Metphosphoric acid (3%) was prepared by dissolving 15 g of metphosphoric acid in 40 mL of glacial acetic acid (Sigma–Aldrich) and made up to 500 mL with distilled water. Sulfuric acid (4.5 mol L−1) was used as a solvent for thiourea and DNPH solutions. DNPH solution was filtered using glass microfiber filters (GE Healthcare Bio-Sciences, Pittsburgh, USA). Freshly prepared ascorbic acid in PBS was used as a standard.

2.5. Estimation of reducing sugars

Reducing sugars in the samples were estimated using a protocol adopted from Perla, Holm, and Jayanty (2012). Glucose (Sigma–Aldrich) in PBS was used as a standard.

2.6. Statistical analysis

Unless otherwise stated, all the experiments were conducted with six replicates, and data are presented as mean ± standard deviation. Statistical analysis was performed using SAS® software (Version 9.4, Cary, NC) using BASE SAS, DATA step, PROC IMPORT, PROC CONTENTS, PROC SORT, PROC TRANSPOSE, PROC FORMAT, PROC CORR, PROC REG, PROC UNIVARIATE, PROC SGSCATTER, PROC SGPLOT, PROC TRANSREG, PROC STDIZE, PROC GLM, PROC NPAR1WAY, PROC SQL, PROC MEANS, PROC TABULATE, PROC PRINT and SAS MACRO programs. Pearson correlation analysis, analysis of variance (ANOVA), and Student–Newman–Keuls (SNK) test were performed on parametric datasets at the p ≤ 0.05 significance level. Non-parametric data sets were analyzed using Kruskal–Wallis test.

3. Results and discussion

3.1. Large variation exists in vitamin C levels in the world collection of C. baccatum genotypes

Parametric vitamin C concentrations in the pericarp of matured unripe and ripe fruits from the world collection of C. baccatum genotypes are presented in Table 1. The highest amount of vitamin C was found in the ripened fruits of Bird’s eye hot peppers (strain 3) (50.44 mg g−1 DW) originating from Guyana.
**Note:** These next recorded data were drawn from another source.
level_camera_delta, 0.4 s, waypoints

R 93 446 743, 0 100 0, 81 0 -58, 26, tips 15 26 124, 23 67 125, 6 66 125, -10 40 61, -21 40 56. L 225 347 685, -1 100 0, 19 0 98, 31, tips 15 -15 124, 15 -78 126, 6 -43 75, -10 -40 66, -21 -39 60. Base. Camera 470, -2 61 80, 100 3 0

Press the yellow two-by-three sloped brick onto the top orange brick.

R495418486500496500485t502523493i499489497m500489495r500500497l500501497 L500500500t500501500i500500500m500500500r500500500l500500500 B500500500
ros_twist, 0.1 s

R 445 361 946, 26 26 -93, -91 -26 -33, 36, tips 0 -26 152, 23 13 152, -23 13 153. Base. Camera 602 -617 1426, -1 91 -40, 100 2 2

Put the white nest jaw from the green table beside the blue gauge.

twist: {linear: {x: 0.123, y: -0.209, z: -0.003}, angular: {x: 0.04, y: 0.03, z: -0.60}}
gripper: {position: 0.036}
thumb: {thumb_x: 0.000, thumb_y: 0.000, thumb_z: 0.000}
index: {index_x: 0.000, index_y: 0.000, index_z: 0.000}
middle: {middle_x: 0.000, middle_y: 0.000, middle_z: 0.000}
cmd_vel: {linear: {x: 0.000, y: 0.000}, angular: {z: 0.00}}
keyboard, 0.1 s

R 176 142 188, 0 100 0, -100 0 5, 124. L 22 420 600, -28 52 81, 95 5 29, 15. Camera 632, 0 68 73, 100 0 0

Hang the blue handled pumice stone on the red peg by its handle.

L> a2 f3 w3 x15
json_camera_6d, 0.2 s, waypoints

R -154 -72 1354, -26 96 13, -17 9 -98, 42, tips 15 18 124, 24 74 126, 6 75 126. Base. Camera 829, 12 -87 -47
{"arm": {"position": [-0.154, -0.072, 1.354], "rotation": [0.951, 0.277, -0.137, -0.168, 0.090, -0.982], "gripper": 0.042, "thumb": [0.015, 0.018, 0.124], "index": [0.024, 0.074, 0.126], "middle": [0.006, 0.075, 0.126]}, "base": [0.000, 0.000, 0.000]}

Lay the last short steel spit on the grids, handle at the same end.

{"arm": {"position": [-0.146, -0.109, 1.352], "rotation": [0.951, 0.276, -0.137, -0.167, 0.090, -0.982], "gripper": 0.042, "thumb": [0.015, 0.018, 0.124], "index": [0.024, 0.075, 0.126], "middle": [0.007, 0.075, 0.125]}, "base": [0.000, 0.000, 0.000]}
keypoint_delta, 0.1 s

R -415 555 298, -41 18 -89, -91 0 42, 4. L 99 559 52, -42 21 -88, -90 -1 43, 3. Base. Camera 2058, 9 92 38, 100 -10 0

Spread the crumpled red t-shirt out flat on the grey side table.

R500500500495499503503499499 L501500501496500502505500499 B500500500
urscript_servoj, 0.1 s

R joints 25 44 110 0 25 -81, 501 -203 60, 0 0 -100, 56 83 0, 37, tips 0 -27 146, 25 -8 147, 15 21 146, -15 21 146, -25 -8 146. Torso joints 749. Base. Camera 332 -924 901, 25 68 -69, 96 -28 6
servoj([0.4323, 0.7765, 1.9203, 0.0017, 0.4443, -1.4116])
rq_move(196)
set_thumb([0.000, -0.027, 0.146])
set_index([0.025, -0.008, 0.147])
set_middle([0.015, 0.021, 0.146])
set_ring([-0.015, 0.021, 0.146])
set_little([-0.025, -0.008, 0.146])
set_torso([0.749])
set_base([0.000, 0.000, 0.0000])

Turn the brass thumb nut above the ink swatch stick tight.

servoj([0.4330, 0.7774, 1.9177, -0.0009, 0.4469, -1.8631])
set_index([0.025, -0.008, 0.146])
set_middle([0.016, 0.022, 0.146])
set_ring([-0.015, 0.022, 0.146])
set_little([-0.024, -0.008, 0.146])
The matured unripe fruits of the genotype VI028776 (Argentina) contained the least ascorbic acid (2.54 mg g−1 DW). Combined mean data for the both, matured unripe and ripen fruits suggested the top five genotypes, with highest vitamin C levels, were Bird’s eye hot peppers (strain 3) (49.78 mg g−1 DW; Guyana), VI044347 (39.82 mg g−1 DW; India), PI 543178 01 SD (39.3 mg g−1 DW; Bolivia), VI028794 (29.52 mg g−1 DW; Jamaica), and VI013034 (26.87 mg g−1 DW; UK). Compared with ripe fruit, VI028794 did not accumulate significant amounts of vitamin C at the matured unripe stage. VI028776 (3.31 mg g−1 DW; Argentina), VI029111 (3.49 mg g−1 DW; Brazil), VI029079 (3.66 mg g−1 DW; Ecuador), VI012959 (4.36 mg g−1 DW; Germany), and VI029047 (4.51 mg g−1 DW; India) were the five genotypes with least vitamin C. These findings suggest there is a large variation in parametric vitamin C concentrations among the world collection of C. baccatum genotypes, and this variation could be attributed to accumulation of significant amounts of vitamin C at either one or both stages in fruit development. This kind of large variation in total ascorbic acid values among large number of genotypes was also reported in C. chinense recently (Jarret et al., 2009).

Table 1.

Vitamin C (mg g−1 DW) in the pericarp of matured and ripened fruits of world collection of C. baccatum genotypes.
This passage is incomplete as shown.